Valor: Os movimentos de contestação que surgiram desde 2008 não chegaram a nada?
Badiou: Foram mais sintomas da crise que propostas
de transformação. Produziram proposições pouco radicais e foram
incapazes de formular alternativas globais. Foram insuficientemente
comunistas, no sentido etimológico: não radicalizaram o fato de que se
trata de retomar, em condições novas, a luta contra o sistema dominante.
Os jovens sentem que o mundo como está não convém. Mas entre isso e a
construção de uma política capaz de afrontar os inimigos temíveis que
comandam o sistema, e que seja capaz de fixar etapas, encontrando formas
de organização duráveis, há um abismo. Estamos no começo de uma longa
marcha histórica que pode ser marcada por episódios terríveis. A questão
que pouco a pouco se constitui é a da guerra, isto é, saber até quando a
globalização vai se desenvolver sem que suas contradições estourem. O
que vai sair disso tudo, não sei, mas afirmo que a única alternativa
seria aquele comunismo aristocratizado.
Valor: O que cresce hoje é o oposto: uma extrema-direita anti-intelectual.
Badiou: O fascismo é a ponta extrema da consciência
de crise do capitalismo. A aparição de grupos nacionalistas
fascistizantes é parte do panorama. A fraqueza extrema do pensamento
revolucionário é notável. Está sensivelmente mais fraco que nos anos
1930, quando já era limitado. Estamos numa conjuntura precária, um
período intervalar. A antiga concepção revolucionária esgotou suas
virtudes e a nova mal começou a nascer. Como sempre, as ideias novas
estão atrasadas em relação ao conservadorismo.
Valor: Como o senhor chegou à ideia de que deveria trabalhar o texto dessa maneira?
Badiou: É um texto que conheço como se conhece um
amigo. Fiz diversos cursos sobre ele e me dei conta, há uns dez anos, de
que devia fazer algo diferente: mergulhá-lo na experiência
contemporânea, no meu próprio universo, e ver o que dá. Foi como um
experimento de química.

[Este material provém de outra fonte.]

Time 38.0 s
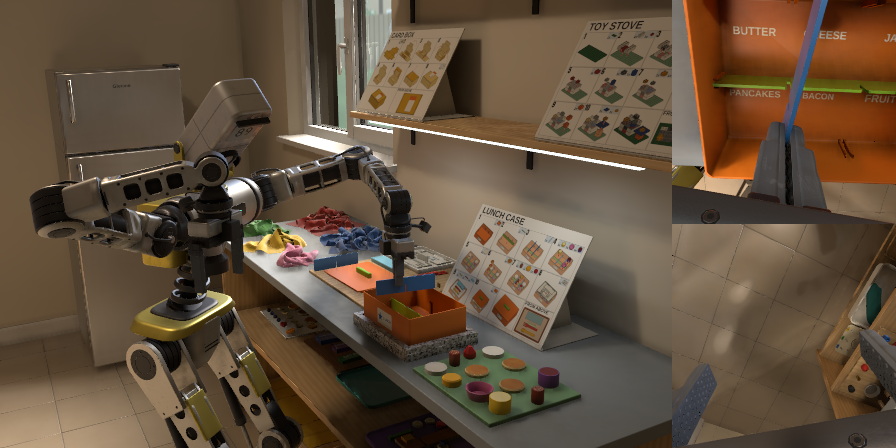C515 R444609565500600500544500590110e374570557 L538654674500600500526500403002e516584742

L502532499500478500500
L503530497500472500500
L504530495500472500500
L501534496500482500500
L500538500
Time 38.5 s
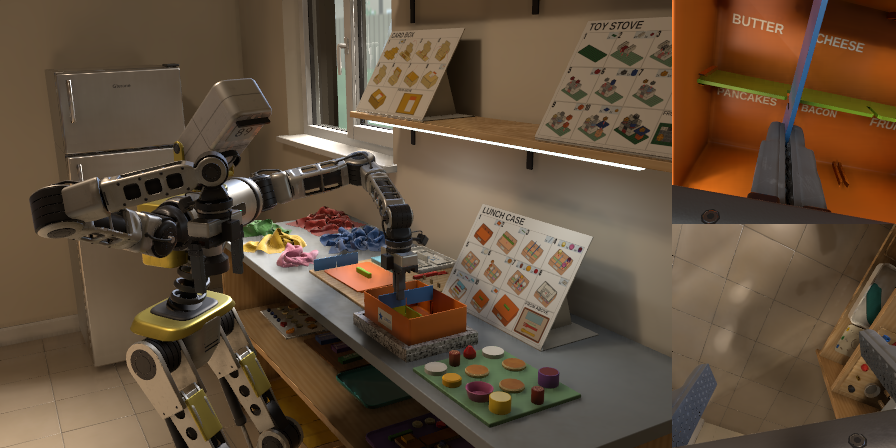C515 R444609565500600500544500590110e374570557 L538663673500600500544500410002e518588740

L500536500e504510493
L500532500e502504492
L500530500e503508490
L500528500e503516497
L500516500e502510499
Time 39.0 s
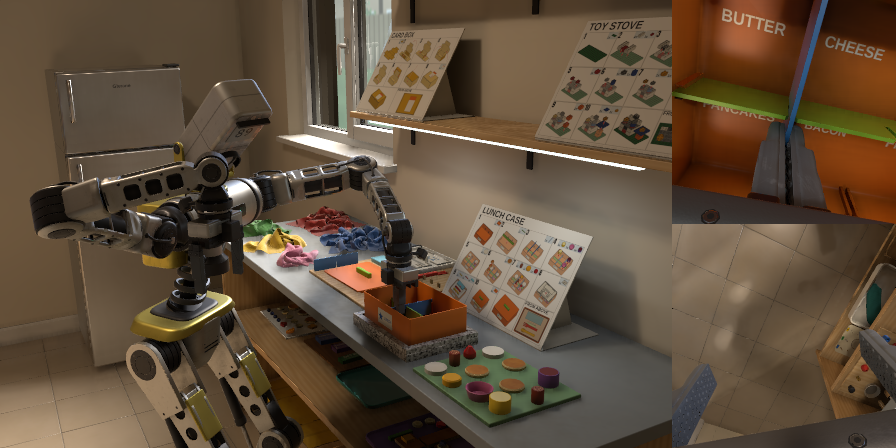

Mergulhar um corpo em outro meio e ver o que dá.
Valor: O senhor imagina que esse tipo de iniciativa possa se tornar um gênero filosófico?
Badiou: Percebi que esforços parecidos foram feitos
com outros textos da Antiguidade. Não fui o único, a não ser para
textos completamente filosóficos. Houve uma nova tradução das
"Confissões" de Agostinho [por Frédéric Boyer], e também das
"Metamorfoses", de Ovídio. Talvez a primeira tentativa tenha sido a de
[Pierre] Klossowski, que buscou traduzir de maneira completamente nova a
"Eneida" de Virgílio. Há uma pequena corrente, como uma nova maneira de
visitar textos antigos, aproximando-os da língua viva. É uma aventura
que indica algo, a busca de uma nova relação com os textos antigos.
Valor: No seu caso, redescobre-se a perenidade da questão da justiça, ponto de partida da República de Platão.
Badiou: Platão foi o primeiro a escrever um grande
texto sobre a justiça, um texto que foi meditado por séculos. Ele o fez
nas condições da civilização grega. É um texto escrito em grande medida
no espetáculo da decadência da cidade-Estado grega. Mas também nos
permite ler a decadência da nossa própria sociedade. Com ajustes,
pode-se fazer viver o pensamento de Platão. O que marca a filosofia é
que as questões não mudam ao longo dos milênios. Tentar fazer uma
sociedade justa é uma questão que continua contemporânea. O problema é
explicitar a questão e seu valor eterno, além das circunstâncias
particulares. Empreitadas como a minha buscam preservar o caráter
indispensável da reflexão filosófica sobre a justiça. Poderíamos dizer
que é fazer justiça à justiça tratá-la assim, em vez de como um
monumento que visitamos de vez em quando.
Valor: Alfred North Whitehead afirmou que toda a filosofia consiste em notas de rodapé a Platão. O senhor concorda?
Badiou: Talvez não dissesse isso de toda a
filosofia, mas a ideia de que ela foi escrita à margem de Platão me
parece verdadeira. Mesmo aqueles que se creem inimigos mortais de Platão
esquecem que o próprio Platão pôs em cena seus maiores críticos. Hoje,
conhecemos os principais sofistas a partir dos retratos extraordinários
que Platão faz. Platão é o ancestral de seu próprio pensamento
racionalista, claro, mas foi também o principal encenador das filosofias
adversárias: os céticos, sofistas, niilistas. Foi o primeiro a pôr em
cena pensadores tirânicos, que chamaríamos hoje totalitários. Quando
lemos textos de Platão, às vezes não sabemos quem está falando. Em
muitos diálogos, quem defende expressamente o pensamento de Platão não é
mais Sócrates. Podemos dizer que os elementos borgesianos já estão em
Platão.
Valor: A figura histórica de Platão foi posta em categorias rígidas: o antidemocrático, o inimigo das artes, o racionalista.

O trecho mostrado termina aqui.